Bij deze procedure is het belangrijk te onthouden dat een serum met RDE wordt gebruikt om eventuele niet-specifieke remmers en niet-specifieke binding tijdens de hemagglutinatie van het virus te inactiveren. Na deze procedure kunnen andere methoden zoals ELISA worden uitgevoerd om bijkomende vragen te beantwoorden over de rol van individuele pathogeenspecifieke immunoglobulinen. Na zijn ontwikkeling heeft deze techniek de weg vrijgemaakt voor onderzoekers op het gebied van virale immunologie om ons begrip van vaccin-gerelateerde immuniteit bij gezonde en immuno-onderdrukte patiënten binnen verschillende leeftijdsgroepen te vergroten.

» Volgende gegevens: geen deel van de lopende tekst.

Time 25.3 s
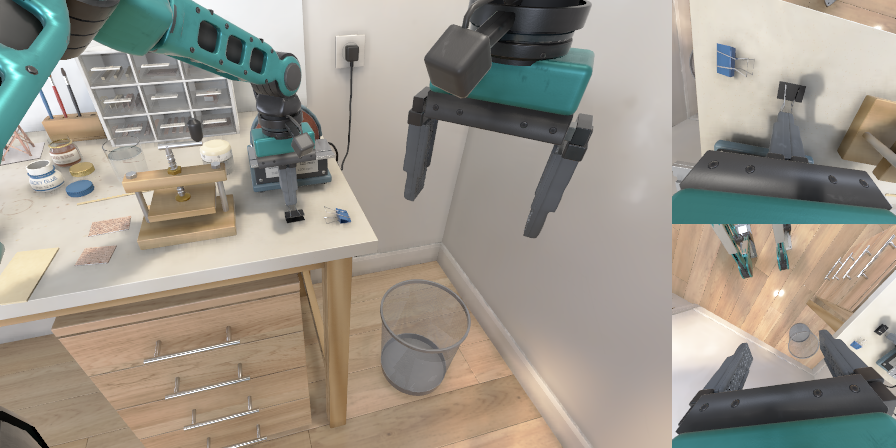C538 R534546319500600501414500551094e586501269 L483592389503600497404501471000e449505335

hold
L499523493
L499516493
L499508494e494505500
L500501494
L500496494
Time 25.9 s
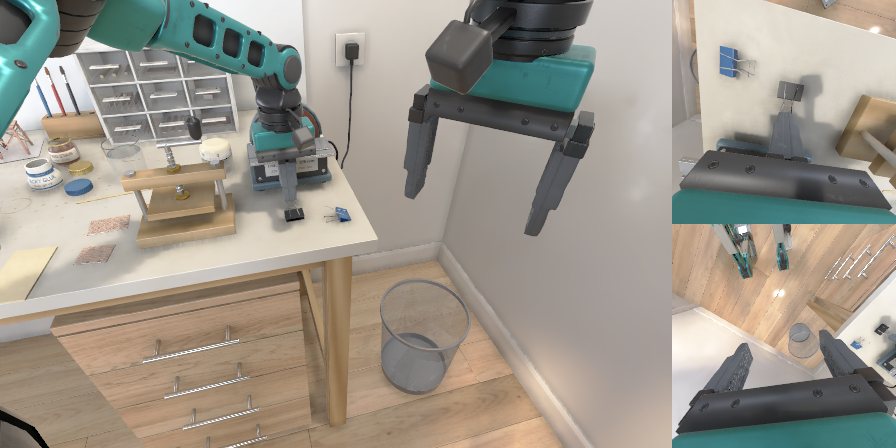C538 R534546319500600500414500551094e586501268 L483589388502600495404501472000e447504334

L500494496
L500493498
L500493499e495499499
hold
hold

Na het bekijken van deze video zou u een goed begrip moeten hebben van hoe een hemagglutinatieremmingstest moet worden uitgevoerd om influenzastam-specifieke antilichaamtiters op grote schaal te kwantificeren. Vergeet niet dat het werken met virale antigenen, dierlijk bloed en humane serummonsters uiterst gevaarlijk kan zijn en dat voorzorgsmaatregelen zoals het werken in een BSL2 laboratorium altijd moeten worden genomen tijdens het uitvoeren van deze procedure.